Stocks staged a late-afternoon rally after the Federal Reserve signaled that the outlook for inflation has improved while the economy continues to grow at a moderate pace.
The Dow Jones Industrial Average surged almost 100 points. The S&P 500 ended at a new six-year high while the Nasdaq also rose.
For the month of January, all three indexes finished the month in positive territory. The Dow is up 1.27% year-to-date, while the S&P rose 1.41% for the Nasdaq 2.01%.
The central bank said Wednesday afternoon that the readings on core inflation have "improved modestly" in recent months with pressures "likely to moderate over time.
"The Fed seemed less concerned about inflation than most people had figured," said UBS' director of floor operations Arthur Cashin, to CNBC.com.
Mark Jordahl, chief investment officer at First American Funds, said on CNBC's "Closing Bell" that investors were encouraged by the Fed's positive comments in the areas which have created the most concern among investors, namely housing and inflation.
"It's a Great Day"
"It's a great day, it's what we would hoped would happen throughout the course of this year," Jordahl said. "Decent economic growth, low inflation, low interest rates, that's nirvana for investors."

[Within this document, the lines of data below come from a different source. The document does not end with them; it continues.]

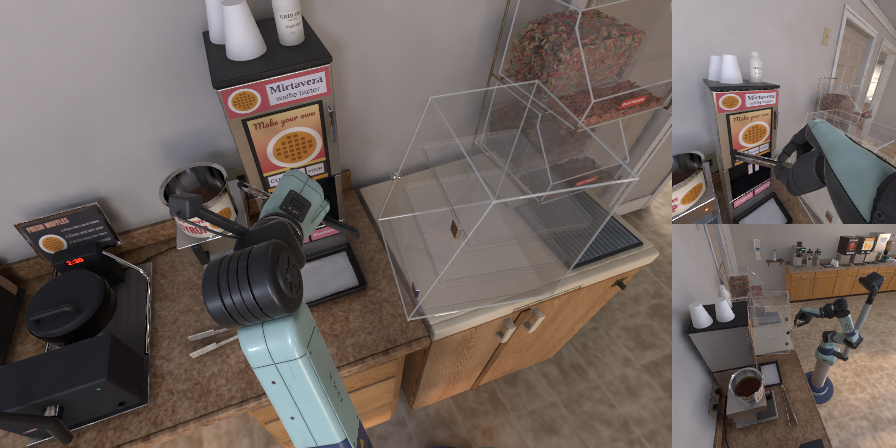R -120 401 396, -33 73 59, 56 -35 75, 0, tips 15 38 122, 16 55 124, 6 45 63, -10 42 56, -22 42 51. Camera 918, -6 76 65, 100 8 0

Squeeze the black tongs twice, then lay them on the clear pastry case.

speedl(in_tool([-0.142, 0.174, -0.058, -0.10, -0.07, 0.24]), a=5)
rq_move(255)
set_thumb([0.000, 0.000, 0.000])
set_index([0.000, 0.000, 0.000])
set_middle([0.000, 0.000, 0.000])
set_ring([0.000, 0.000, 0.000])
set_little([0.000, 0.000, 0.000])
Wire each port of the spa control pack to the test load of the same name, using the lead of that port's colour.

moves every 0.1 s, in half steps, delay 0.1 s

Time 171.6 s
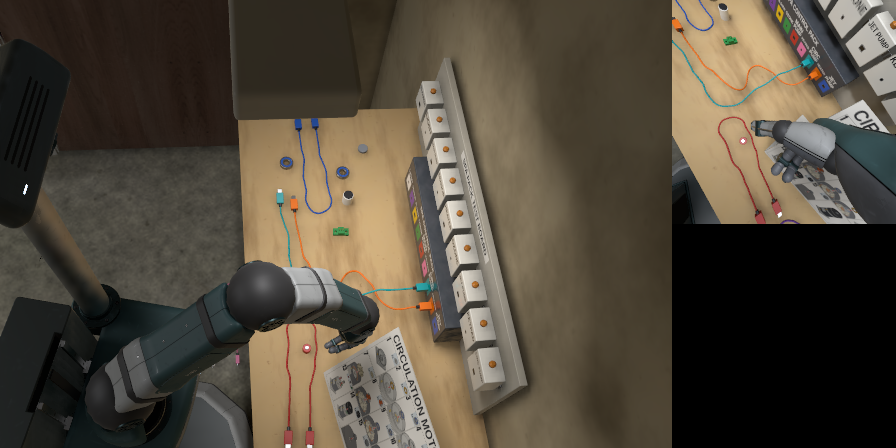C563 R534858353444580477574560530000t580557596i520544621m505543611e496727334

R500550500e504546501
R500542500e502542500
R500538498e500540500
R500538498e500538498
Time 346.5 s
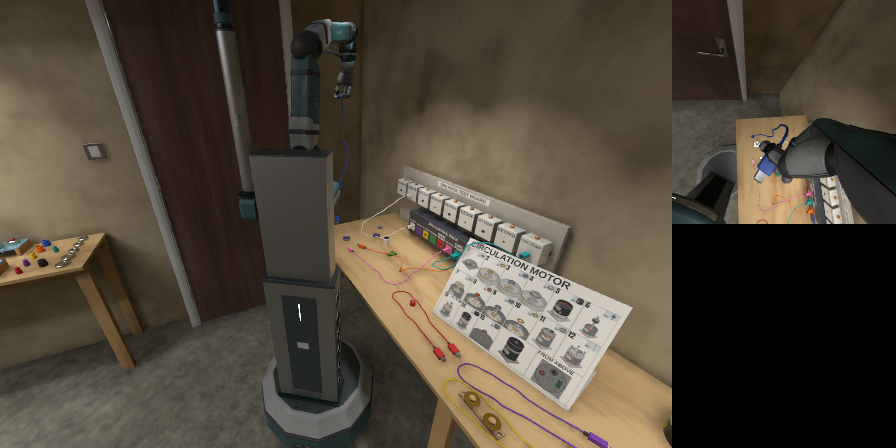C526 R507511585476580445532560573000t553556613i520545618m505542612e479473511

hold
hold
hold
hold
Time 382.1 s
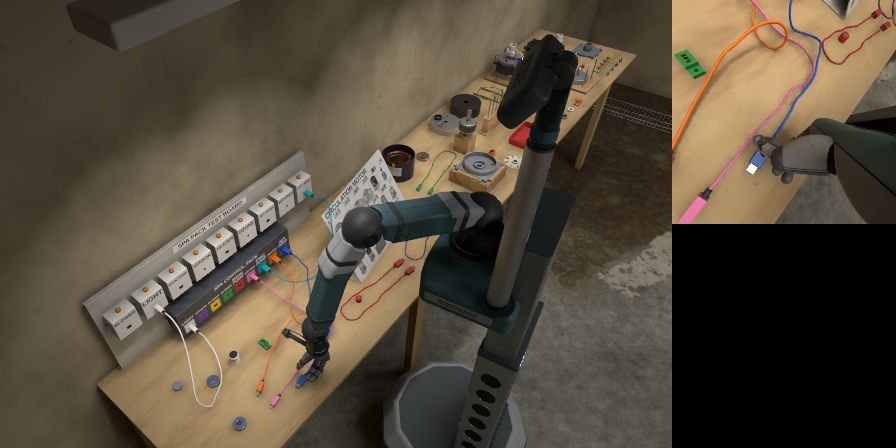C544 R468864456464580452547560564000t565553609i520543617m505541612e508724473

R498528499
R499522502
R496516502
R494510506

Short-term interest rates were kept unchanged at 5.25%. The Fed said recent indicators showed "somewhat firmer economic growth" with early signs of stabilization in the housing market.

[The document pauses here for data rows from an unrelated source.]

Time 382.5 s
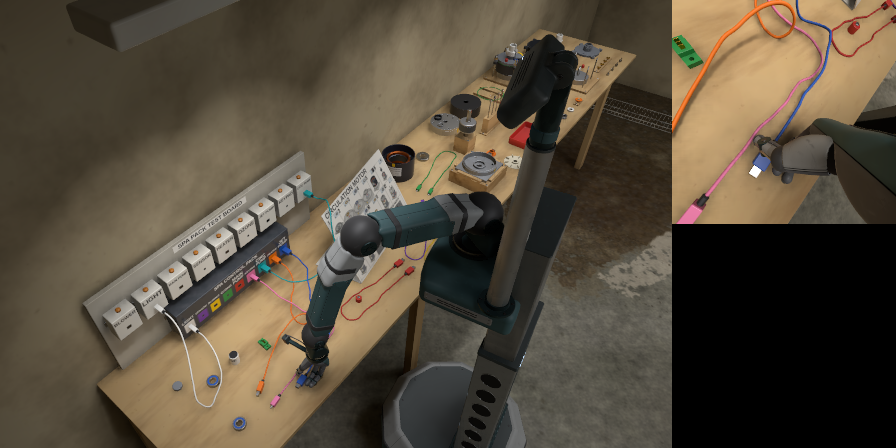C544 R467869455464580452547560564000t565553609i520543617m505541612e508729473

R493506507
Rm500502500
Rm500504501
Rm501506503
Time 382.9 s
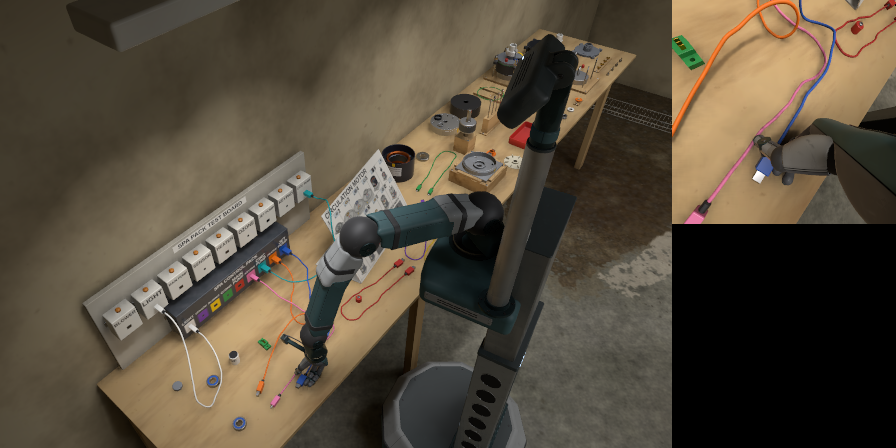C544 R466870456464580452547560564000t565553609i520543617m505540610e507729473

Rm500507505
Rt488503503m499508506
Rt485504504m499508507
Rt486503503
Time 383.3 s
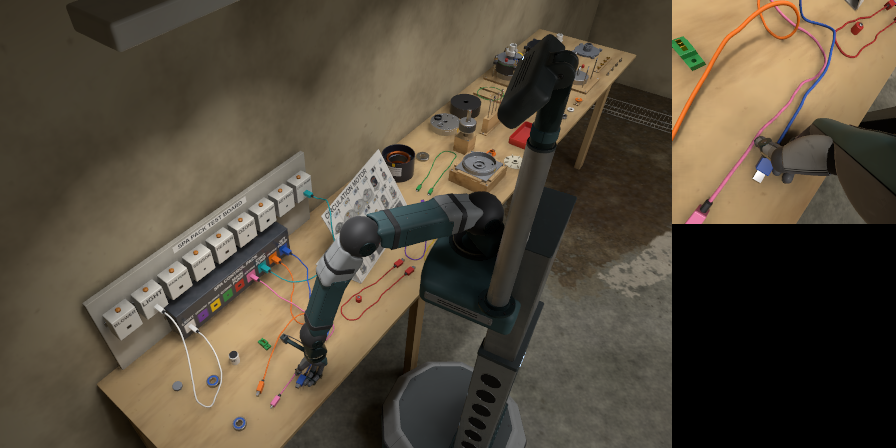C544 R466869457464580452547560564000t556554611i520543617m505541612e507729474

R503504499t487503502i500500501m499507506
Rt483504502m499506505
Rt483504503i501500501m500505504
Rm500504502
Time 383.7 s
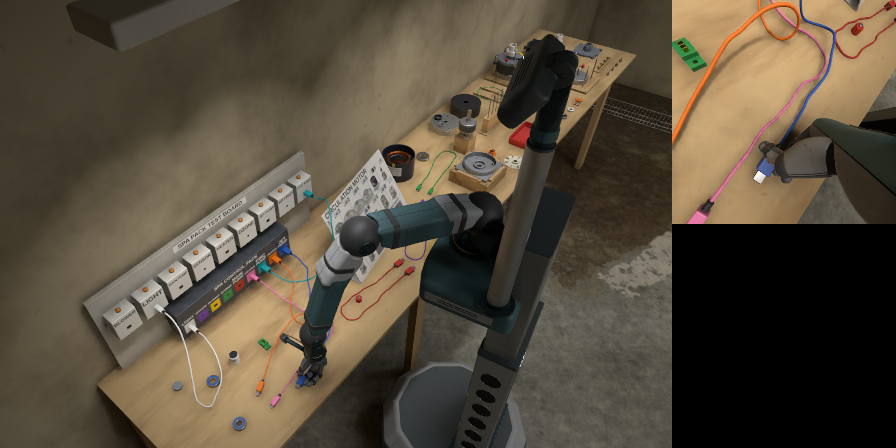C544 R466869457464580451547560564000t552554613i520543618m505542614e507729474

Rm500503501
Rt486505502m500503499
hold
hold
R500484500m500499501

U.S. government bonds rallied on the Fed news.
"Inflation pressures continue to recede and the Fed is making a note of that, which is very encouraging, said John Miller, bond portfolio manager at Nuveen Investments. "We don't expect the Fed to need to raise rates in 2007, it looks like a soft landing is in place."

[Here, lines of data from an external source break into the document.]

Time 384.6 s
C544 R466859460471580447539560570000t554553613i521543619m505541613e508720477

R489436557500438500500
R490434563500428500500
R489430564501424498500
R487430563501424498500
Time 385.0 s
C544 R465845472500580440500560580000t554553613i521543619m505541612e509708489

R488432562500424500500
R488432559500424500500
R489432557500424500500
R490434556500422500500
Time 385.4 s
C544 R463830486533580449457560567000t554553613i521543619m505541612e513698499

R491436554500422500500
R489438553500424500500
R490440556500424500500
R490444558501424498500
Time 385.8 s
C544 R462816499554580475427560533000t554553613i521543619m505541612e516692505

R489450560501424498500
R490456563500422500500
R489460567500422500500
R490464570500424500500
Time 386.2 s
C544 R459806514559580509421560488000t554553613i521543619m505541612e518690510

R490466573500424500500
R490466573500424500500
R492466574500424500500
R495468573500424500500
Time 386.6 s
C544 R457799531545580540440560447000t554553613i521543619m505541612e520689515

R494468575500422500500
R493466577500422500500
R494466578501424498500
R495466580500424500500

Although Wall Street widely expected the Fed to maintain interest rates for the fifth straight meeting, many investors were worried the central bank's statement would increase the odds of a future rate hike, particularly in light of strong economic data recently released.
"The Fed maintained their bias toward restraint, but they didn't overstate it. This implication is 'steady as she goes'," said Hugh Johnson, chief investment officer at Johnson Illington Advisors, in an interview with CNBC.com.
Boeing Stock Rises
Dow component Boeing said its fourth-quarter net earnings more than doubled, beating market expectations. Earnings rose to $1.29 a share, compared with the 98 cents a share that analysts surveyed by Thomson Financial were expecting. The aerospace company also raised its 2007 earnings a share guidance. Boeing logged the largest daily gain of the 30 companies in the Dow.
Eli Lilly reported a sharply lower fourth-quarter net income, citing hefty charges and higher expenses. However, excluding these items, the pharmaceutical company's profit outpaced analysts' expectations.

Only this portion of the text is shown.